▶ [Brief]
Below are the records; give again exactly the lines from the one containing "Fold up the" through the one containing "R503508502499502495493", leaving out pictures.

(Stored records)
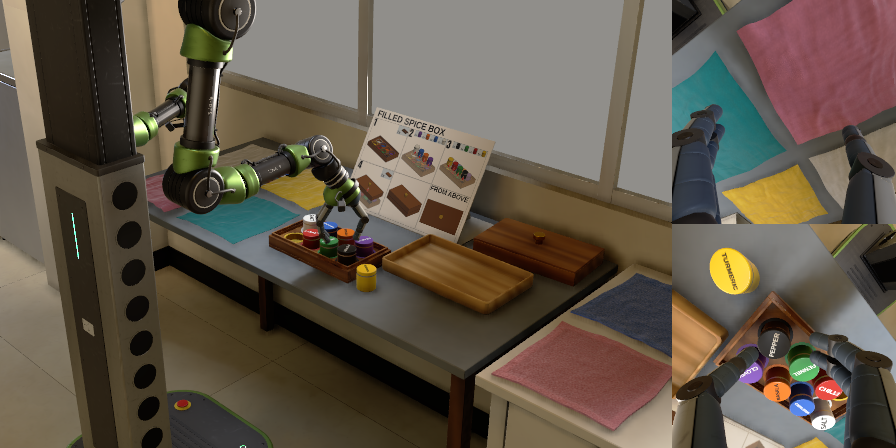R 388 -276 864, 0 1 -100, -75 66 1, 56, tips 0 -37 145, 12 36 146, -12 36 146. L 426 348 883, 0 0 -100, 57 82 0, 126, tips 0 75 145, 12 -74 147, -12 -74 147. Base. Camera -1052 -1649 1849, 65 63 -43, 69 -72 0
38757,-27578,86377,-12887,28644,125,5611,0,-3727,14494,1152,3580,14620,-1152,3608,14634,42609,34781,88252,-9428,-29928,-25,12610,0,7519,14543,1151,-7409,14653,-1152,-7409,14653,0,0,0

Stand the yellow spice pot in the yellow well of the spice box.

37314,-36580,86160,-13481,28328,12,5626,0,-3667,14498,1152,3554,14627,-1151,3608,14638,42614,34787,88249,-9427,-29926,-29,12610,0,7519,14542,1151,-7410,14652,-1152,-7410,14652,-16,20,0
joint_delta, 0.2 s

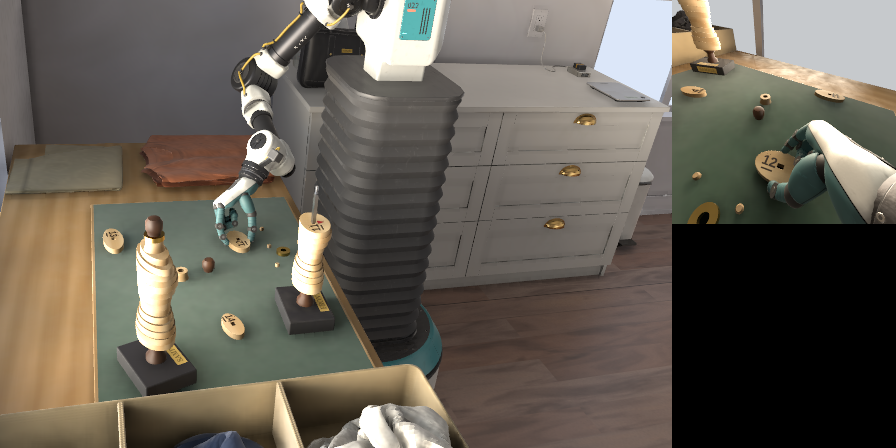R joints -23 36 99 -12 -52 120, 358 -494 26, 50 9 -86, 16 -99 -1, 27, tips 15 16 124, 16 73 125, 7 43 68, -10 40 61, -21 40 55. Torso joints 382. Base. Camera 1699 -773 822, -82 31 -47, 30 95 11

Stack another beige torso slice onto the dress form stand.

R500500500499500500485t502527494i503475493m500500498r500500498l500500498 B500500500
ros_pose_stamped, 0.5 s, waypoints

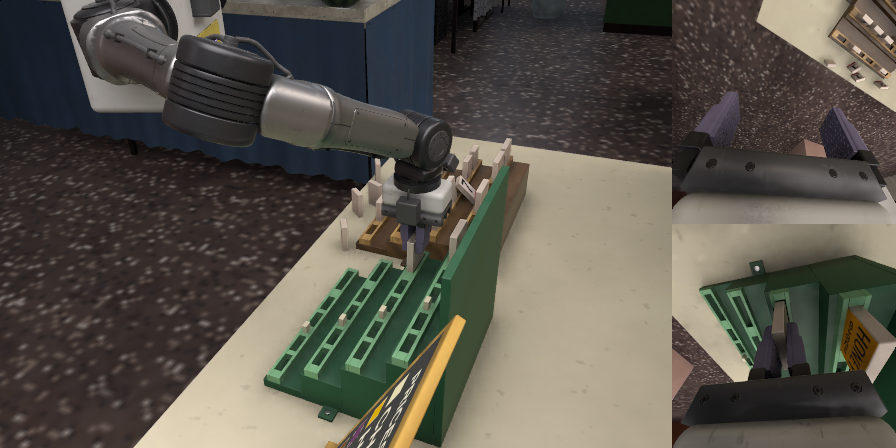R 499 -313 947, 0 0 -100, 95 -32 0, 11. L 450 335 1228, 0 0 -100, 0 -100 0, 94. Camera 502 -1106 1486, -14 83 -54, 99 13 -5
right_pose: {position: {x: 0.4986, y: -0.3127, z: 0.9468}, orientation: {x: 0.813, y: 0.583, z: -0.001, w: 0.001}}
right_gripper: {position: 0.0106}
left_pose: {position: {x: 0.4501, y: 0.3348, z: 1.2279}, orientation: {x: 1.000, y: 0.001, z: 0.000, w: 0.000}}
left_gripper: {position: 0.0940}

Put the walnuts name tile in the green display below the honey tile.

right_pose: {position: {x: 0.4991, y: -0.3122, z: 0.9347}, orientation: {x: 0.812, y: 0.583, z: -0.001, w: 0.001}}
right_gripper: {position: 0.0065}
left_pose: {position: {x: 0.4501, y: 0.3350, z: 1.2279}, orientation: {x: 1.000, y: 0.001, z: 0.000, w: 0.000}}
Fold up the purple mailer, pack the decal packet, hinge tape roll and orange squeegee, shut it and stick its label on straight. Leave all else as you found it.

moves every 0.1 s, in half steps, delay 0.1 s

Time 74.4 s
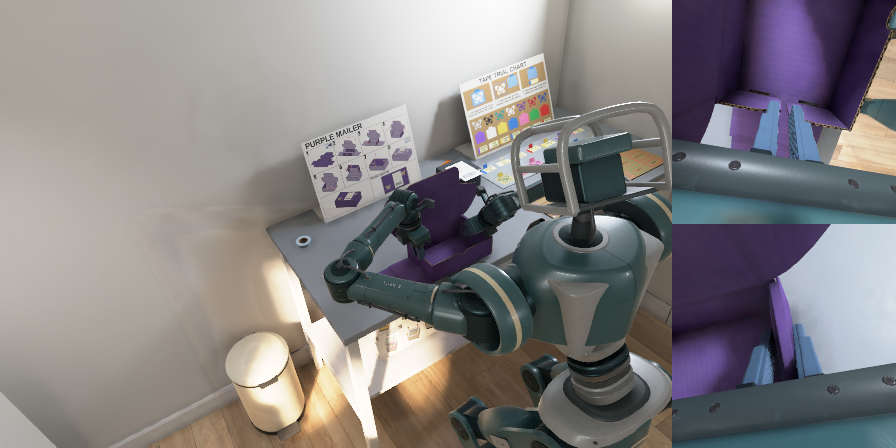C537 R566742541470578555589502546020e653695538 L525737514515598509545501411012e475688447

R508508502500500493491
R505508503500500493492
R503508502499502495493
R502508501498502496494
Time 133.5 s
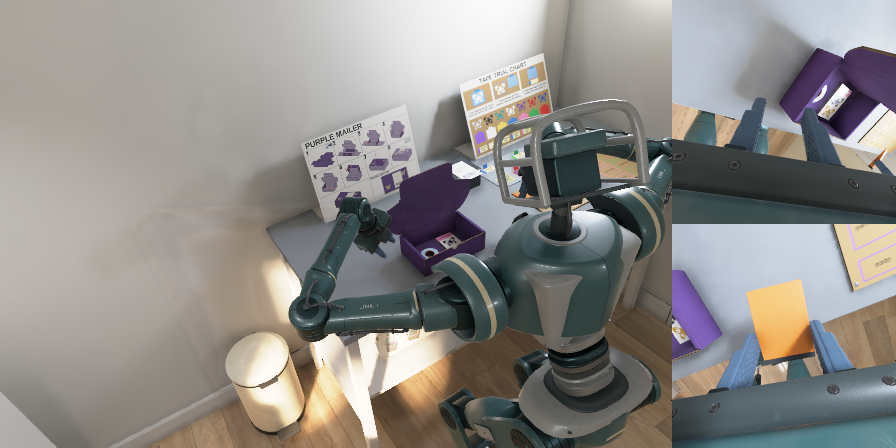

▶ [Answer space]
Fold up the purple mailer, pack the decal packet, hinge tape roll and orange squeegee, shut it and stick its label on straight. Leave all else as you found it.

moves every 0.1 s, in half steps, delay 0.1 s

Time 74.4 s
C537 R566742541470578555589502546020e653695538 L525737514515598509545501411012e475688447

R508508502500500493491
R505508503500500493492
R503508502499502495493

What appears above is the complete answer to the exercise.